IDIOS: An innovative index for evaluating dental imaging-based osteoporosis screening indices.

PubMed

Barngkgei, Imad; Halboub, Esam; Almashraqi, Abeer Abdulkareem; Khattab, Razan; Al Haffar, Iyad

2016-09-01

The goal of this study was to develop a new index as an objective reference for evaluating current and newly developed indices used for osteoporosis screening based on dental images. Its name; IDIOS, stands for Index of Dental-imaging Indices of Osteoporosis Screening.

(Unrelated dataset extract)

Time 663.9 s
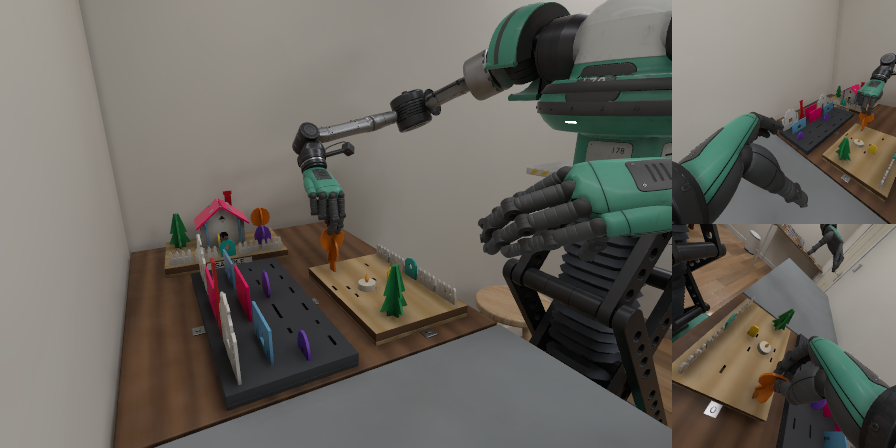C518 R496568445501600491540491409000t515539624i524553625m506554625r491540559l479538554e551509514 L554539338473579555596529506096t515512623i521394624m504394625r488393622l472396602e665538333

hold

A comprehensive PubMed search was conducted to retrieve studies on dental imaging-based indices for osteoporosis screening. The results of the eligible studies, along with other relevant criteria, were used to develop IDIOS, which has scores ranging from 0 (0%) to 15 (100%). The indices presented in the studies we included were then evaluated using IDIOS. The 104 studies that were included utilized 24, 4, and 9 indices derived from panoramic, periapical, and computed tomographic/cone-beam computed tomographic techniques, respectively. The IDIOS scores for these indices ranged from 0 (0%) to 11.75 (78.32%). IDIOS is a valuable reference index that facilitates the evaluation of other dental imaging-based osteoporosis screening indices. Furthermore, IDIOS can be utilized to evaluate the accuracy of newly developed indices.